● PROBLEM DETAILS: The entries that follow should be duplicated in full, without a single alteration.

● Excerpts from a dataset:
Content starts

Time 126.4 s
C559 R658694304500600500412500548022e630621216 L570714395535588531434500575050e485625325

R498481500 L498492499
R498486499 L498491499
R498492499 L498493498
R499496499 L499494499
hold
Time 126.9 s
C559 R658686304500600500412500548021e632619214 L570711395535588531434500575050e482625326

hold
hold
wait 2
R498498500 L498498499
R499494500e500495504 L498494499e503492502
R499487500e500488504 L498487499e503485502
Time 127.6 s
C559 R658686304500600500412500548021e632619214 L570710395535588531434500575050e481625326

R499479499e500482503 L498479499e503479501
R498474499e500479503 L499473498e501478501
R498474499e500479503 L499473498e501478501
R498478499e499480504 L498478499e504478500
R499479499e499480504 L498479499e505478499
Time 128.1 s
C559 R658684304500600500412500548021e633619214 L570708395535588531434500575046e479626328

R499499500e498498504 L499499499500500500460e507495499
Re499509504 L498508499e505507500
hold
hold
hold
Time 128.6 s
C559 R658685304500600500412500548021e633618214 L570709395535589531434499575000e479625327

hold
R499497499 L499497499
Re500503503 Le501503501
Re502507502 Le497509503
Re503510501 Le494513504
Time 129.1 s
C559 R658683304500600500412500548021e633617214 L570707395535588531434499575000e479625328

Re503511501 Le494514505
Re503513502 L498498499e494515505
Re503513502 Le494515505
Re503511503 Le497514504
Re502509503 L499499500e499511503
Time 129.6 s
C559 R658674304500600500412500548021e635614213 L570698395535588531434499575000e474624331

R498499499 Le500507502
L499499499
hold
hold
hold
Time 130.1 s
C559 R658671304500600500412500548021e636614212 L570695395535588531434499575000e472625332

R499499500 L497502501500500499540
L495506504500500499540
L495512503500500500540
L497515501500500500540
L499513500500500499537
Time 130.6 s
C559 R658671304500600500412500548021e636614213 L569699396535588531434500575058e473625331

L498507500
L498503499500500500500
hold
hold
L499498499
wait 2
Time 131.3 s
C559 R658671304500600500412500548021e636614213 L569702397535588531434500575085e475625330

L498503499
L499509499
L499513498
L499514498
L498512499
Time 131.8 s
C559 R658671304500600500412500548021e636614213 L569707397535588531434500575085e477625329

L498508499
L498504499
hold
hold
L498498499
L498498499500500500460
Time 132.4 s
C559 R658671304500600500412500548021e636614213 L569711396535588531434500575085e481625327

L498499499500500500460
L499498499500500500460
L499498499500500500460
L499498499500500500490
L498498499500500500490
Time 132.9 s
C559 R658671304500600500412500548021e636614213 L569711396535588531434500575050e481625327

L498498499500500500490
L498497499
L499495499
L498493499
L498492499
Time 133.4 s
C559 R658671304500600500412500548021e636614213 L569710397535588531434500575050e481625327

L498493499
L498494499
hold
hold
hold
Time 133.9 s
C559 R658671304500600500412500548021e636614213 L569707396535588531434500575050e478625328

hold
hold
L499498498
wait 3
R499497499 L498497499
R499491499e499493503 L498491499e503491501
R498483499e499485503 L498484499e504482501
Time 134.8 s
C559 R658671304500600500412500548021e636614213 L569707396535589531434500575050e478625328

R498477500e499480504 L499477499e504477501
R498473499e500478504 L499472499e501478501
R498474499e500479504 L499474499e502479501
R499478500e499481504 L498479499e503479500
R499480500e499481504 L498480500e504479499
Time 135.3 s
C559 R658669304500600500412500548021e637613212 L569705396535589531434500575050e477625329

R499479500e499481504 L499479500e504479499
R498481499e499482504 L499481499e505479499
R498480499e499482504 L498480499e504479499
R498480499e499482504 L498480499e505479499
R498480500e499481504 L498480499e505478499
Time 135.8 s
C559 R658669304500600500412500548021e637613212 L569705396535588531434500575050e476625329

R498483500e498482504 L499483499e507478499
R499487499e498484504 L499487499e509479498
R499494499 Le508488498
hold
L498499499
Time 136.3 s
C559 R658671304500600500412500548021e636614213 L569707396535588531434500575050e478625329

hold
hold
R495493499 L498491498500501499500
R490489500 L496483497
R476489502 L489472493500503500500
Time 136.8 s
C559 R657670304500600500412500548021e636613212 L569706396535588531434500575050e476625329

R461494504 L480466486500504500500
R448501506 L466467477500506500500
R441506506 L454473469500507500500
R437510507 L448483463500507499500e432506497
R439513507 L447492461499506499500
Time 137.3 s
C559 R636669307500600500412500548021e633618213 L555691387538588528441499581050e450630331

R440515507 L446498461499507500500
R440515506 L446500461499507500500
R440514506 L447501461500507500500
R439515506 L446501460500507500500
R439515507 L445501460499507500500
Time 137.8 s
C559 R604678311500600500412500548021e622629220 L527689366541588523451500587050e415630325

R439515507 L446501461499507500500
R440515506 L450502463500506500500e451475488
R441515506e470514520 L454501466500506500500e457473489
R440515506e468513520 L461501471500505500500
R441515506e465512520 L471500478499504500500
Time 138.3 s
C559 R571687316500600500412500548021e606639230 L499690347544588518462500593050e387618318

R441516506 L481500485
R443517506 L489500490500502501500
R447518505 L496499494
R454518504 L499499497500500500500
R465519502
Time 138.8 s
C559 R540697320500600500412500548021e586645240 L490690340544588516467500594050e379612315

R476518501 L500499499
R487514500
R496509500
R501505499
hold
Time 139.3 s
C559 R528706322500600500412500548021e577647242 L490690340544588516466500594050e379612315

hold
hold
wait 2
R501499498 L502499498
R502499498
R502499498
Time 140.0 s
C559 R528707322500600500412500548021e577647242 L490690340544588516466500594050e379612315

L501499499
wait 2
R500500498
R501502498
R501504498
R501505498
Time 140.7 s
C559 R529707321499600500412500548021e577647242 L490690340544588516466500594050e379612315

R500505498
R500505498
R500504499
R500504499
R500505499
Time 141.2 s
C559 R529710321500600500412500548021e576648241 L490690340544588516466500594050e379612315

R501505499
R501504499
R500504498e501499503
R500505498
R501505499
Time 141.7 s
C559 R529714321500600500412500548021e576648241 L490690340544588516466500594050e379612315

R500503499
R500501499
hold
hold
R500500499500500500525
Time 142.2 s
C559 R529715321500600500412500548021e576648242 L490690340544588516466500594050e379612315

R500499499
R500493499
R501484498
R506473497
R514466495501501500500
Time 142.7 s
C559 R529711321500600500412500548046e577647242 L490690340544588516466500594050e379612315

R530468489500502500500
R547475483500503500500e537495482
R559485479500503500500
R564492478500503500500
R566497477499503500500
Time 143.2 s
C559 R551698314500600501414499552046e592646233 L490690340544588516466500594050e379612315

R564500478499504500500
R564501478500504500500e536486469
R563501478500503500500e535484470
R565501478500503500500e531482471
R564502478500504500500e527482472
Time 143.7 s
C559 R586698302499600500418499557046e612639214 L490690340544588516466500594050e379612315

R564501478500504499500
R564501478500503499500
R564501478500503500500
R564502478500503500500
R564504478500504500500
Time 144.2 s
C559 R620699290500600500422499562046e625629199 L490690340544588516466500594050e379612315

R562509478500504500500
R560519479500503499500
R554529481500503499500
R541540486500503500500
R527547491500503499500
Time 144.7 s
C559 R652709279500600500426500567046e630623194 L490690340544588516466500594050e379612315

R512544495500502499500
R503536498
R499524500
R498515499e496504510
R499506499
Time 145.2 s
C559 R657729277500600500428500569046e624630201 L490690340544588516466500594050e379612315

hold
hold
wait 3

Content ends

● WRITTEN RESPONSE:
Time 126.4 s
C559 R658694304500600500412500548022e630621216 L570714395535588531434500575050e485625325

R498481500 L498492499
R498486499 L498491499
R498492499 L498493498
R499496499 L499494499
hold
Time 126.9 s
C559 R658686304500600500412500548021e632619214 L570711395535588531434500575050e482625326

hold
hold
wait 2
R498498500 L498498499
R499494500e500495504 L498494499e503492502
R499487500e500488504 L498487499e503485502
Time 127.6 s
C559 R658686304500600500412500548021e632619214 L570710395535588531434500575050e481625326

R499479499e500482503 L498479499e503479501
R498474499e500479503 L499473498e501478501
R498474499e500479503 L499473498e501478501
R498478499e499480504 L498478499e504478500
R499479499e499480504 L498479499e505478499
Time 128.1 s
C559 R658684304500600500412500548021e633619214 L570708395535588531434500575046e479626328

R499499500e498498504 L499499499500500500460e507495499
Re499509504 L498508499e505507500
hold
hold
hold
Time 128.6 s
C559 R658685304500600500412500548021e633618214 L570709395535589531434499575000e479625327

hold
R499497499 L499497499
Re500503503 Le501503501
Re502507502 Le497509503
Re503510501 Le494513504
Time 129.1 s
C559 R658683304500600500412500548021e633617214 L570707395535588531434499575000e479625328

Re503511501 Le494514505
Re503513502 L498498499e494515505
Re503513502 Le494515505
Re503511503 Le497514504
Re502509503 L499499500e499511503
Time 129.6 s
C559 R658674304500600500412500548021e635614213 L570698395535588531434499575000e474624331

R498499499 Le500507502
L499499499
hold
hold
hold
Time 130.1 s
C559 R658671304500600500412500548021e636614212 L570695395535588531434499575000e472625332

R499499500 L497502501500500499540
L495506504500500499540
L495512503500500500540
L497515501500500500540
L499513500500500499537
Time 130.6 s
C559 R658671304500600500412500548021e636614213 L569699396535588531434500575058e473625331

L498507500
L498503499500500500500
hold
hold
L499498499
wait 2
Time 131.3 s
C559 R658671304500600500412500548021e636614213 L569702397535588531434500575085e475625330

L498503499
L499509499
L499513498
L499514498
L498512499
Time 131.8 s
C559 R658671304500600500412500548021e636614213 L569707397535588531434500575085e477625329

L498508499
L498504499
hold
hold
L498498499
L498498499500500500460
Time 132.4 s
C559 R658671304500600500412500548021e636614213 L569711396535588531434500575085e481625327

L498499499500500500460
L499498499500500500460
L499498499500500500460
L499498499500500500490
L498498499500500500490
Time 132.9 s
C559 R658671304500600500412500548021e636614213 L569711396535588531434500575050e481625327

L498498499500500500490
L498497499
L499495499
L498493499
L498492499
Time 133.4 s
C559 R658671304500600500412500548021e636614213 L569710397535588531434500575050e481625327

L498493499
L498494499
hold
hold
hold
Time 133.9 s
C559 R658671304500600500412500548021e636614213 L569707396535588531434500575050e478625328

hold
hold
L499498498
wait 3
R499497499 L498497499
R499491499e499493503 L498491499e503491501
R498483499e499485503 L498484499e504482501
Time 134.8 s
C559 R658671304500600500412500548021e636614213 L569707396535589531434500575050e478625328

R498477500e499480504 L499477499e504477501
R498473499e500478504 L499472499e501478501
R498474499e500479504 L499474499e502479501
R499478500e499481504 L498479499e503479500
R499480500e499481504 L498480500e504479499
Time 135.3 s
C559 R658669304500600500412500548021e637613212 L569705396535589531434500575050e477625329

R499479500e499481504 L499479500e504479499
R498481499e499482504 L499481499e505479499
R498480499e499482504 L498480499e504479499
R498480499e499482504 L498480499e505479499
R498480500e499481504 L498480499e505478499
Time 135.8 s
C559 R658669304500600500412500548021e637613212 L569705396535588531434500575050e476625329

R498483500e498482504 L499483499e507478499
R499487499e498484504 L499487499e509479498
R499494499 Le508488498
hold
L498499499
Time 136.3 s
C559 R658671304500600500412500548021e636614213 L569707396535588531434500575050e478625329

hold
hold
R495493499 L498491498500501499500
R490489500 L496483497
R476489502 L489472493500503500500
Time 136.8 s
C559 R657670304500600500412500548021e636613212 L569706396535588531434500575050e476625329

R461494504 L480466486500504500500
R448501506 L466467477500506500500
R441506506 L454473469500507500500
R437510507 L448483463500507499500e432506497
R439513507 L447492461499506499500
Time 137.3 s
C559 R636669307500600500412500548021e633618213 L555691387538588528441499581050e450630331

R440515507 L446498461499507500500
R440515506 L446500461499507500500
R440514506 L447501461500507500500
R439515506 L446501460500507500500
R439515507 L445501460499507500500
Time 137.8 s
C559 R604678311500600500412500548021e622629220 L527689366541588523451500587050e415630325

R439515507 L446501461499507500500
R440515506 L450502463500506500500e451475488
R441515506e470514520 L454501466500506500500e457473489
R440515506e468513520 L461501471500505500500
R441515506e465512520 L471500478499504500500
Time 138.3 s
C559 R571687316500600500412500548021e606639230 L499690347544588518462500593050e387618318

R441516506 L481500485
R443517506 L489500490500502501500
R447518505 L496499494
R454518504 L499499497500500500500
R465519502
Time 138.8 s
C559 R540697320500600500412500548021e586645240 L490690340544588516467500594050e379612315

R476518501 L500499499
R487514500
R496509500
R501505499
hold
Time 139.3 s
C559 R528706322500600500412500548021e577647242 L490690340544588516466500594050e379612315

hold
hold
wait 2
R501499498 L502499498
R502499498
R502499498
Time 140.0 s
C559 R528707322500600500412500548021e577647242 L490690340544588516466500594050e379612315

L501499499
wait 2
R500500498
R501502498
R501504498
R501505498
Time 140.7 s
C559 R529707321499600500412500548021e577647242 L490690340544588516466500594050e379612315

R500505498
R500505498
R500504499
R500504499
R500505499
Time 141.2 s
C559 R529710321500600500412500548021e576648241 L490690340544588516466500594050e379612315

R501505499
R501504499
R500504498e501499503
R500505498
R501505499
Time 141.7 s
C559 R529714321500600500412500548021e576648241 L490690340544588516466500594050e379612315

R500503499
R500501499
hold
hold
R500500499500500500525
Time 142.2 s
C559 R529715321500600500412500548021e576648242 L490690340544588516466500594050e379612315

R500499499
R500493499
R501484498
R506473497
R514466495501501500500
Time 142.7 s
C559 R529711321500600500412500548046e577647242 L490690340544588516466500594050e379612315

R530468489500502500500
R547475483500503500500e537495482
R559485479500503500500
R564492478500503500500
R566497477499503500500
Time 143.2 s
C559 R551698314500600501414499552046e592646233 L490690340544588516466500594050e379612315

R564500478499504500500
R564501478500504500500e536486469
R563501478500503500500e535484470
R565501478500503500500e531482471
R564502478500504500500e527482472
Time 143.7 s
C559 R586698302499600500418499557046e612639214 L490690340544588516466500594050e379612315

R564501478500504499500
R564501478500503499500
R564501478500503500500
R564502478500503500500
R564504478500504500500
Time 144.2 s
C559 R620699290500600500422499562046e625629199 L490690340544588516466500594050e379612315

R562509478500504500500
R560519479500503499500
R554529481500503499500
R541540486500503500500
R527547491500503499500
Time 144.7 s
C559 R652709279500600500426500567046e630623194 L490690340544588516466500594050e379612315

R512544495500502499500
R503536498
R499524500
R498515499e496504510
R499506499
Time 145.2 s
C559 R657729277500600500428500569046e624630201 L490690340544588516466500594050e379612315

hold
hold
wait 3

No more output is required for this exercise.